The cutting was excavated entirely by manual labour using an army of navvies, with the exception of some minor use of explosives. Material was extracted from the cutting floor using "barrow runs" or "horse runs"—a wheelbarrow would be tethered to a horse at the top via a pulley and when the horse moved off the navvy would guide his wheelbarrow up the slope along a narrow plank of wood. The manoeuvre was dangerous and the barrow frequently came off the plank, spilling its contents, but only one fatal accident was recorded. The same technique was used elsewhere on the line, most famously at Tring and at Boxmoor Embankment just to the south. Unlike with some of the other cuttings on the line, especially further north at Roade Cutting, the construction at Tring proceeded reasonably smoothly and did not encounter any unexpected obstacles.
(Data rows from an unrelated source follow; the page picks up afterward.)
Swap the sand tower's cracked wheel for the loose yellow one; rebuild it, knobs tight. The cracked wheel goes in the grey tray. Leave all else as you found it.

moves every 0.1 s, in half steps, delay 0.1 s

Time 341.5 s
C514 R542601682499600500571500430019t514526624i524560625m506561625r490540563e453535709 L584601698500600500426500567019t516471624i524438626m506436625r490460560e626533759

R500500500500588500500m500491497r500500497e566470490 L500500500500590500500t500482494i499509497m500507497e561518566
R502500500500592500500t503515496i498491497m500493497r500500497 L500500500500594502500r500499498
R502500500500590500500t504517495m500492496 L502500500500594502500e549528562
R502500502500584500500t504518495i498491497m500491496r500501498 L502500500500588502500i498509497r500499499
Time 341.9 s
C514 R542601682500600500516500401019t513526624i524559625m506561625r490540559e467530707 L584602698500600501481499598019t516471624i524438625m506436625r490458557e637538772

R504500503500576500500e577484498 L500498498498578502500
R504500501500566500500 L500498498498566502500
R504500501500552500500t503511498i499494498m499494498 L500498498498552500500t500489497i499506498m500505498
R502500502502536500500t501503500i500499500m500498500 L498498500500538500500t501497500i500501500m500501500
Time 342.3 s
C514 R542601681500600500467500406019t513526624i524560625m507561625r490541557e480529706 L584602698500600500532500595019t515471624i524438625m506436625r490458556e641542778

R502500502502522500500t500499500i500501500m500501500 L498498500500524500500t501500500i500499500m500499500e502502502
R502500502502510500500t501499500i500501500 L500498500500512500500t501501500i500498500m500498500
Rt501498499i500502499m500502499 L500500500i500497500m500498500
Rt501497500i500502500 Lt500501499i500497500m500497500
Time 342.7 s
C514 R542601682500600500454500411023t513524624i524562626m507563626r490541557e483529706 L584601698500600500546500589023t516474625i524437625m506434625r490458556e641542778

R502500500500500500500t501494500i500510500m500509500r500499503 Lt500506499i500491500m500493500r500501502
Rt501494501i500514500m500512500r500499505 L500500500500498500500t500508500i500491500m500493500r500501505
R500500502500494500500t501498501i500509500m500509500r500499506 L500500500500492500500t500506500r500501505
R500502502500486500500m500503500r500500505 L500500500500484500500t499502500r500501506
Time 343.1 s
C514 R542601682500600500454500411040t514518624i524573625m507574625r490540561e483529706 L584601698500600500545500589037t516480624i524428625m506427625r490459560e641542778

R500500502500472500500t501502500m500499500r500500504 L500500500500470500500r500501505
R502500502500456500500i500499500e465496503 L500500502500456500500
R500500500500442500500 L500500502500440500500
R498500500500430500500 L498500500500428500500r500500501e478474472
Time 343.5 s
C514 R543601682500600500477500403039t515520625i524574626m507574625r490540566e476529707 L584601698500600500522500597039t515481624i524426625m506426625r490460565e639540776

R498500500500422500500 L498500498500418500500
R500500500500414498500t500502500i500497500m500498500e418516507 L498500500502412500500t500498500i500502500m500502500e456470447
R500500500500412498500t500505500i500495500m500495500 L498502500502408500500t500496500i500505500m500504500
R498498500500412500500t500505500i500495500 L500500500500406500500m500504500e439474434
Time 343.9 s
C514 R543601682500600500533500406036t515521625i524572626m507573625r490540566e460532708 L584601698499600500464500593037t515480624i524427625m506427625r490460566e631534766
John Cooke Bourne illustrated the cutting in his series of lithographs produced to commemorate the opening of the London and Birmingham. The work shows the cutting still under construction and places particular emphasis on the horse runs, which are seen running at regular intervals into the distance.

The line through the cutting was opened to traffic in 1837. The railway was triple-tracked in 1859 and then quadruple-tracked in 1876. The railway company did not procure any further land around the Tring Cutting; instead, it appears the sides were made even steeper and the additional tracks were fitted into the remaining space.